Les premiers villégiateurs font leur apparition dès 1850, les plages ne les laissant pas indifférents. Ils arrivent par goélettes d’abord, puis par les bateaux à vapeur de la ligne du Saguenay (la ligne de l’eau salée). C’est à partir de ce moment que Cacouna devient une station balnéaire, alliant habilement le commerce et la villégiature. Ces nouveaux touristes sont généralement des marchands qui achètent de grandes maisons et les convertissent en hôtels-commerces de cinq à huit chambres. Ces marchands hôteliers sont les fondateurs du tourisme de Cacouna; Benjamin Dionne, par exemple, gère sa Mansion House ainsi que son magasin général. Le médecin du village ouvre sa propre boutique d’apothicaire tout en louant sa demeure l’été.

En 1863, l’ouverture du Saint George’s Hotel (plus connu sous le nom de St-Lawrence Hall) et la construction des premières villas d’été firent de Cacouna un endroit réputé au sein de l’élite anglo-canadienne. De Montréal et de Québec, plusieurs magnats du commerce et de l’industrie, comme les Molson, les Allan, les Ross et les Thomson adoptent Cacouna comme lieu privilégié de villégiature estivale. Sir Hugh Montagu Allan, célèbre créateur de la Coupe Allan au hockey sur glace, y fait notamment construire son Château Montrose. Le village compte maintenant plus d’une cinquantaine d’habitations, et un bateau à vapeur fait une escale quotidienne sur la plage. Ceux qui ont le pied moins marin peuvent arriver par les lignes ferroviaires du Grand Tronc ou de l’Intercolonial. Des données de recensement montrent qu’en 1870, près de 3000 déferlaient sur les plages de ce Canadian Newport.
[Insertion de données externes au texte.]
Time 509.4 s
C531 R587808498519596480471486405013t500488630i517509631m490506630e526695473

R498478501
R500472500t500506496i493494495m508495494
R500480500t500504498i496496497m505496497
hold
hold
larger_s-l1600.2.jpgLe St-Lawrence Hall devient la figure de proue de l’hôtellerie de la région administrative de Rivière-du-Loup alors qu’il peut accueillir plus de 600 visiteurs pendant la saison estivale. Sir James MacPherson Le Moine écrit, en 1870, que l’hôtel nous permet d’avoir une vue impressionnante sur le fleuve Saint-Laurent et sur les différents bateaux à vapeur qui y naviguent. Il note aussi que le complexe comprend des salles de billard et de quilles. Pendant les soirées chaudes d’été, un orchestre joue des chansons instrumentales en continu pour le plaisir des touristes. Comble de bonheur, il écrit aussi à quel point il est pratique pour cet hôtel de posséder un télégraphe; celui-ci permet aux voyageurs de mieux coordonner leurs voyages en train ou en bateau et d’éviter les retards. Les femmes (qui n’ont pas accès aux salles de billard) optent plutôt pour des balades à cheval ou des leçons d’équitation. Bien évidemment, seuls les prospères commerçants et négociants anglo-canadiens et franco-canadiens peuvent se permettre de telles vacances. À l’époque, le coût de la location d’une chambre pour l’été est d’environ 2,50$ par jour.
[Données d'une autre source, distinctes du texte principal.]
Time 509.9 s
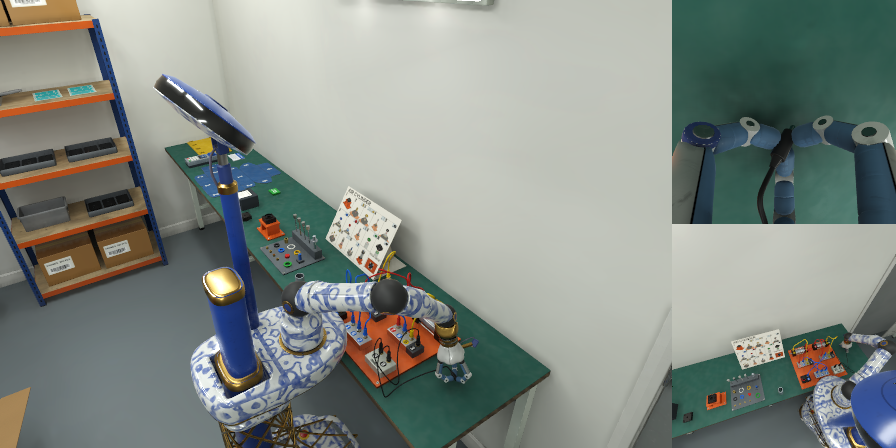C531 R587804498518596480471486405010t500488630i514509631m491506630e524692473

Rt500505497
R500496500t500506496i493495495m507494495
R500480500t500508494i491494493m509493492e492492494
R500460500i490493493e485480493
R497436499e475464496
Pour conclure, les très belles plages de Cacouna accueillent encore aujourd’hui les touristes en les invitant à se promener dans le Village en Miniature qui a reproduit les habitations d’été les plus célèbres pour le plaisir des mordus d’histoire. Certains magasins généraux tiennent encore debout, alors que d’autres ont laissé place à des commerces plus modernes. Il est également possible de visiter la réserve inhabitée des Malécites. Véritable joyau patrimonial, Cacouna demeure pourtant méconnue des vacanciers moins nantis jusqu’aux évènements environnementaux les plus récents. Espérons que Kakoua-Nak saura survivre aux ambitions des grandes compagnies pétrolières et conserver tous ses attraits.

Sources
DIONNE, Lynda et Georges PELLETIER. « Commerce et villégiature à Cacouna », Histoire Québec, vol. 21, no. 1 (2015), p. 18-23.
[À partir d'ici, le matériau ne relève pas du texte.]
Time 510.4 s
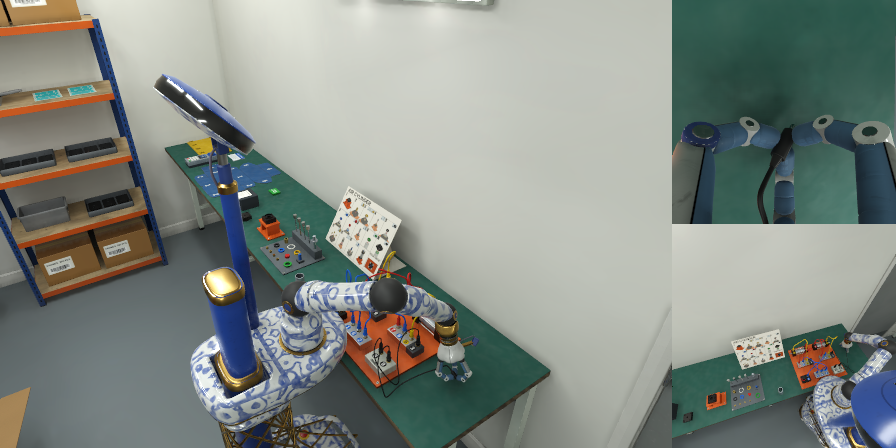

MUNICIPALITÉ DE CACOUNA (2016). Municipalité de Cacouna – Une riche histoire [En ligne], site consulté le 10 mars 2016, http://cacouna.ca/presentation_generale/?id=cacouna-histoire&a=2010

MACPHERSON LE MOINE, James. The Tourist Notebook for Quebec, Cacouna, Saguenay River and the Lower Saint-Lawrence, Montréal, Gazette Publishing Establishment, 1870, 28 pages.